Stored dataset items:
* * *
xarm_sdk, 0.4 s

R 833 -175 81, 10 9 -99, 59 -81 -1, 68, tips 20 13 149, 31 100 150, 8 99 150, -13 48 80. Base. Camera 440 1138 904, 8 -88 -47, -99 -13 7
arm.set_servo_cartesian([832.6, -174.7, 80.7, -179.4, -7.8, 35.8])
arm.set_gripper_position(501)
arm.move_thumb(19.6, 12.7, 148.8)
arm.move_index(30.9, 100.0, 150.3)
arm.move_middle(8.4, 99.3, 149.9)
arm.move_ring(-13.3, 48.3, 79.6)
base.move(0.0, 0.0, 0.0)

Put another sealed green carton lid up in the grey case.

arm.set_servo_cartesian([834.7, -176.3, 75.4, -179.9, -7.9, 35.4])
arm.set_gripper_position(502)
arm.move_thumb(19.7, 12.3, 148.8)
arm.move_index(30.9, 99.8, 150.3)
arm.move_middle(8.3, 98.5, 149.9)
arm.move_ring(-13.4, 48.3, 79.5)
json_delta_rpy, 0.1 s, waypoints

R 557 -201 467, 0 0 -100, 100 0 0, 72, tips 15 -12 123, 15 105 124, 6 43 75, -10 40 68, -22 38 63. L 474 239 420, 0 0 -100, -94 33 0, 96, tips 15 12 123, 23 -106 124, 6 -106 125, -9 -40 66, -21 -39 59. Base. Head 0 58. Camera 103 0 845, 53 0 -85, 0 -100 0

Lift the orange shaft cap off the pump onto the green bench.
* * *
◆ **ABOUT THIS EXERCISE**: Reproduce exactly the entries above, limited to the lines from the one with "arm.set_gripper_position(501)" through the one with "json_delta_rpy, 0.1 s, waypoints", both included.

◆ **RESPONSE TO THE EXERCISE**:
arm.set_gripper_position(501)
arm.move_thumb(19.6, 12.7, 148.8)
arm.move_index(30.9, 100.0, 150.3)
arm.move_middle(8.4, 99.3, 149.9)
arm.move_ring(-13.3, 48.3, 79.6)
base.move(0.0, 0.0, 0.0)

Put another sealed green carton lid up in the grey case.

arm.set_servo_cartesian([834.7, -176.3, 75.4, -179.9, -7.9, 35.4])
arm.set_gripper_position(502)
arm.move_thumb(19.7, 12.3, 148.8)
arm.move_index(30.9, 99.8, 150.3)
arm.move_middle(8.3, 98.5, 149.9)
arm.move_ring(-13.4, 48.3, 79.5)
json_delta_rpy, 0.1 s, waypoints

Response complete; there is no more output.